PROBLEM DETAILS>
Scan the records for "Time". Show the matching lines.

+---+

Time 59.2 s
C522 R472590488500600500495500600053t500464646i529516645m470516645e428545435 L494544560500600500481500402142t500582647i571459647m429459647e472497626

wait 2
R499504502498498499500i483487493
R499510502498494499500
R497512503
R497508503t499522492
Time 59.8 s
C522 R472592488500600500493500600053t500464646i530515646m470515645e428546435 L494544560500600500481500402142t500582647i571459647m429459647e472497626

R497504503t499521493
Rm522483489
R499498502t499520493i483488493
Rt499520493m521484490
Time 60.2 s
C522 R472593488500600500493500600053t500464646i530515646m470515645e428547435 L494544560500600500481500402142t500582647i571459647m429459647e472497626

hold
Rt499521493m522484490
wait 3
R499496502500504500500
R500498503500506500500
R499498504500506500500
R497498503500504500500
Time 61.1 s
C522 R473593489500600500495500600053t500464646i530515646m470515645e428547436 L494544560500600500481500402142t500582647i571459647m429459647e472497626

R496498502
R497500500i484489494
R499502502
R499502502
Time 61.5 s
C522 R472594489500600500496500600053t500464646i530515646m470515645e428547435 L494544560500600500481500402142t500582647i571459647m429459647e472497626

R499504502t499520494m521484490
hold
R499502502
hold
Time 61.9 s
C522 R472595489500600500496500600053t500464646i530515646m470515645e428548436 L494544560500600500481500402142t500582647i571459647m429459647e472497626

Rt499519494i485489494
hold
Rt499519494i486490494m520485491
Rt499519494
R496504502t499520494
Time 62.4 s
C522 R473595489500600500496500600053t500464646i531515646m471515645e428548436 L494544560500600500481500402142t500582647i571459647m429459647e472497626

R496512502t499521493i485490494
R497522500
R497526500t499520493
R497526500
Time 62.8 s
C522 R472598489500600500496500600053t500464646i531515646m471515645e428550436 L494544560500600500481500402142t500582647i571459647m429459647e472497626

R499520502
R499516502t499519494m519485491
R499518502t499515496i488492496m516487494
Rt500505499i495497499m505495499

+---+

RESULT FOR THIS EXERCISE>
Time 59.2 s
Time 59.8 s
Time 60.2 s
Time 61.1 s
Time 61.5 s
Time 61.9 s
Time 62.4 s
Time 62.8 s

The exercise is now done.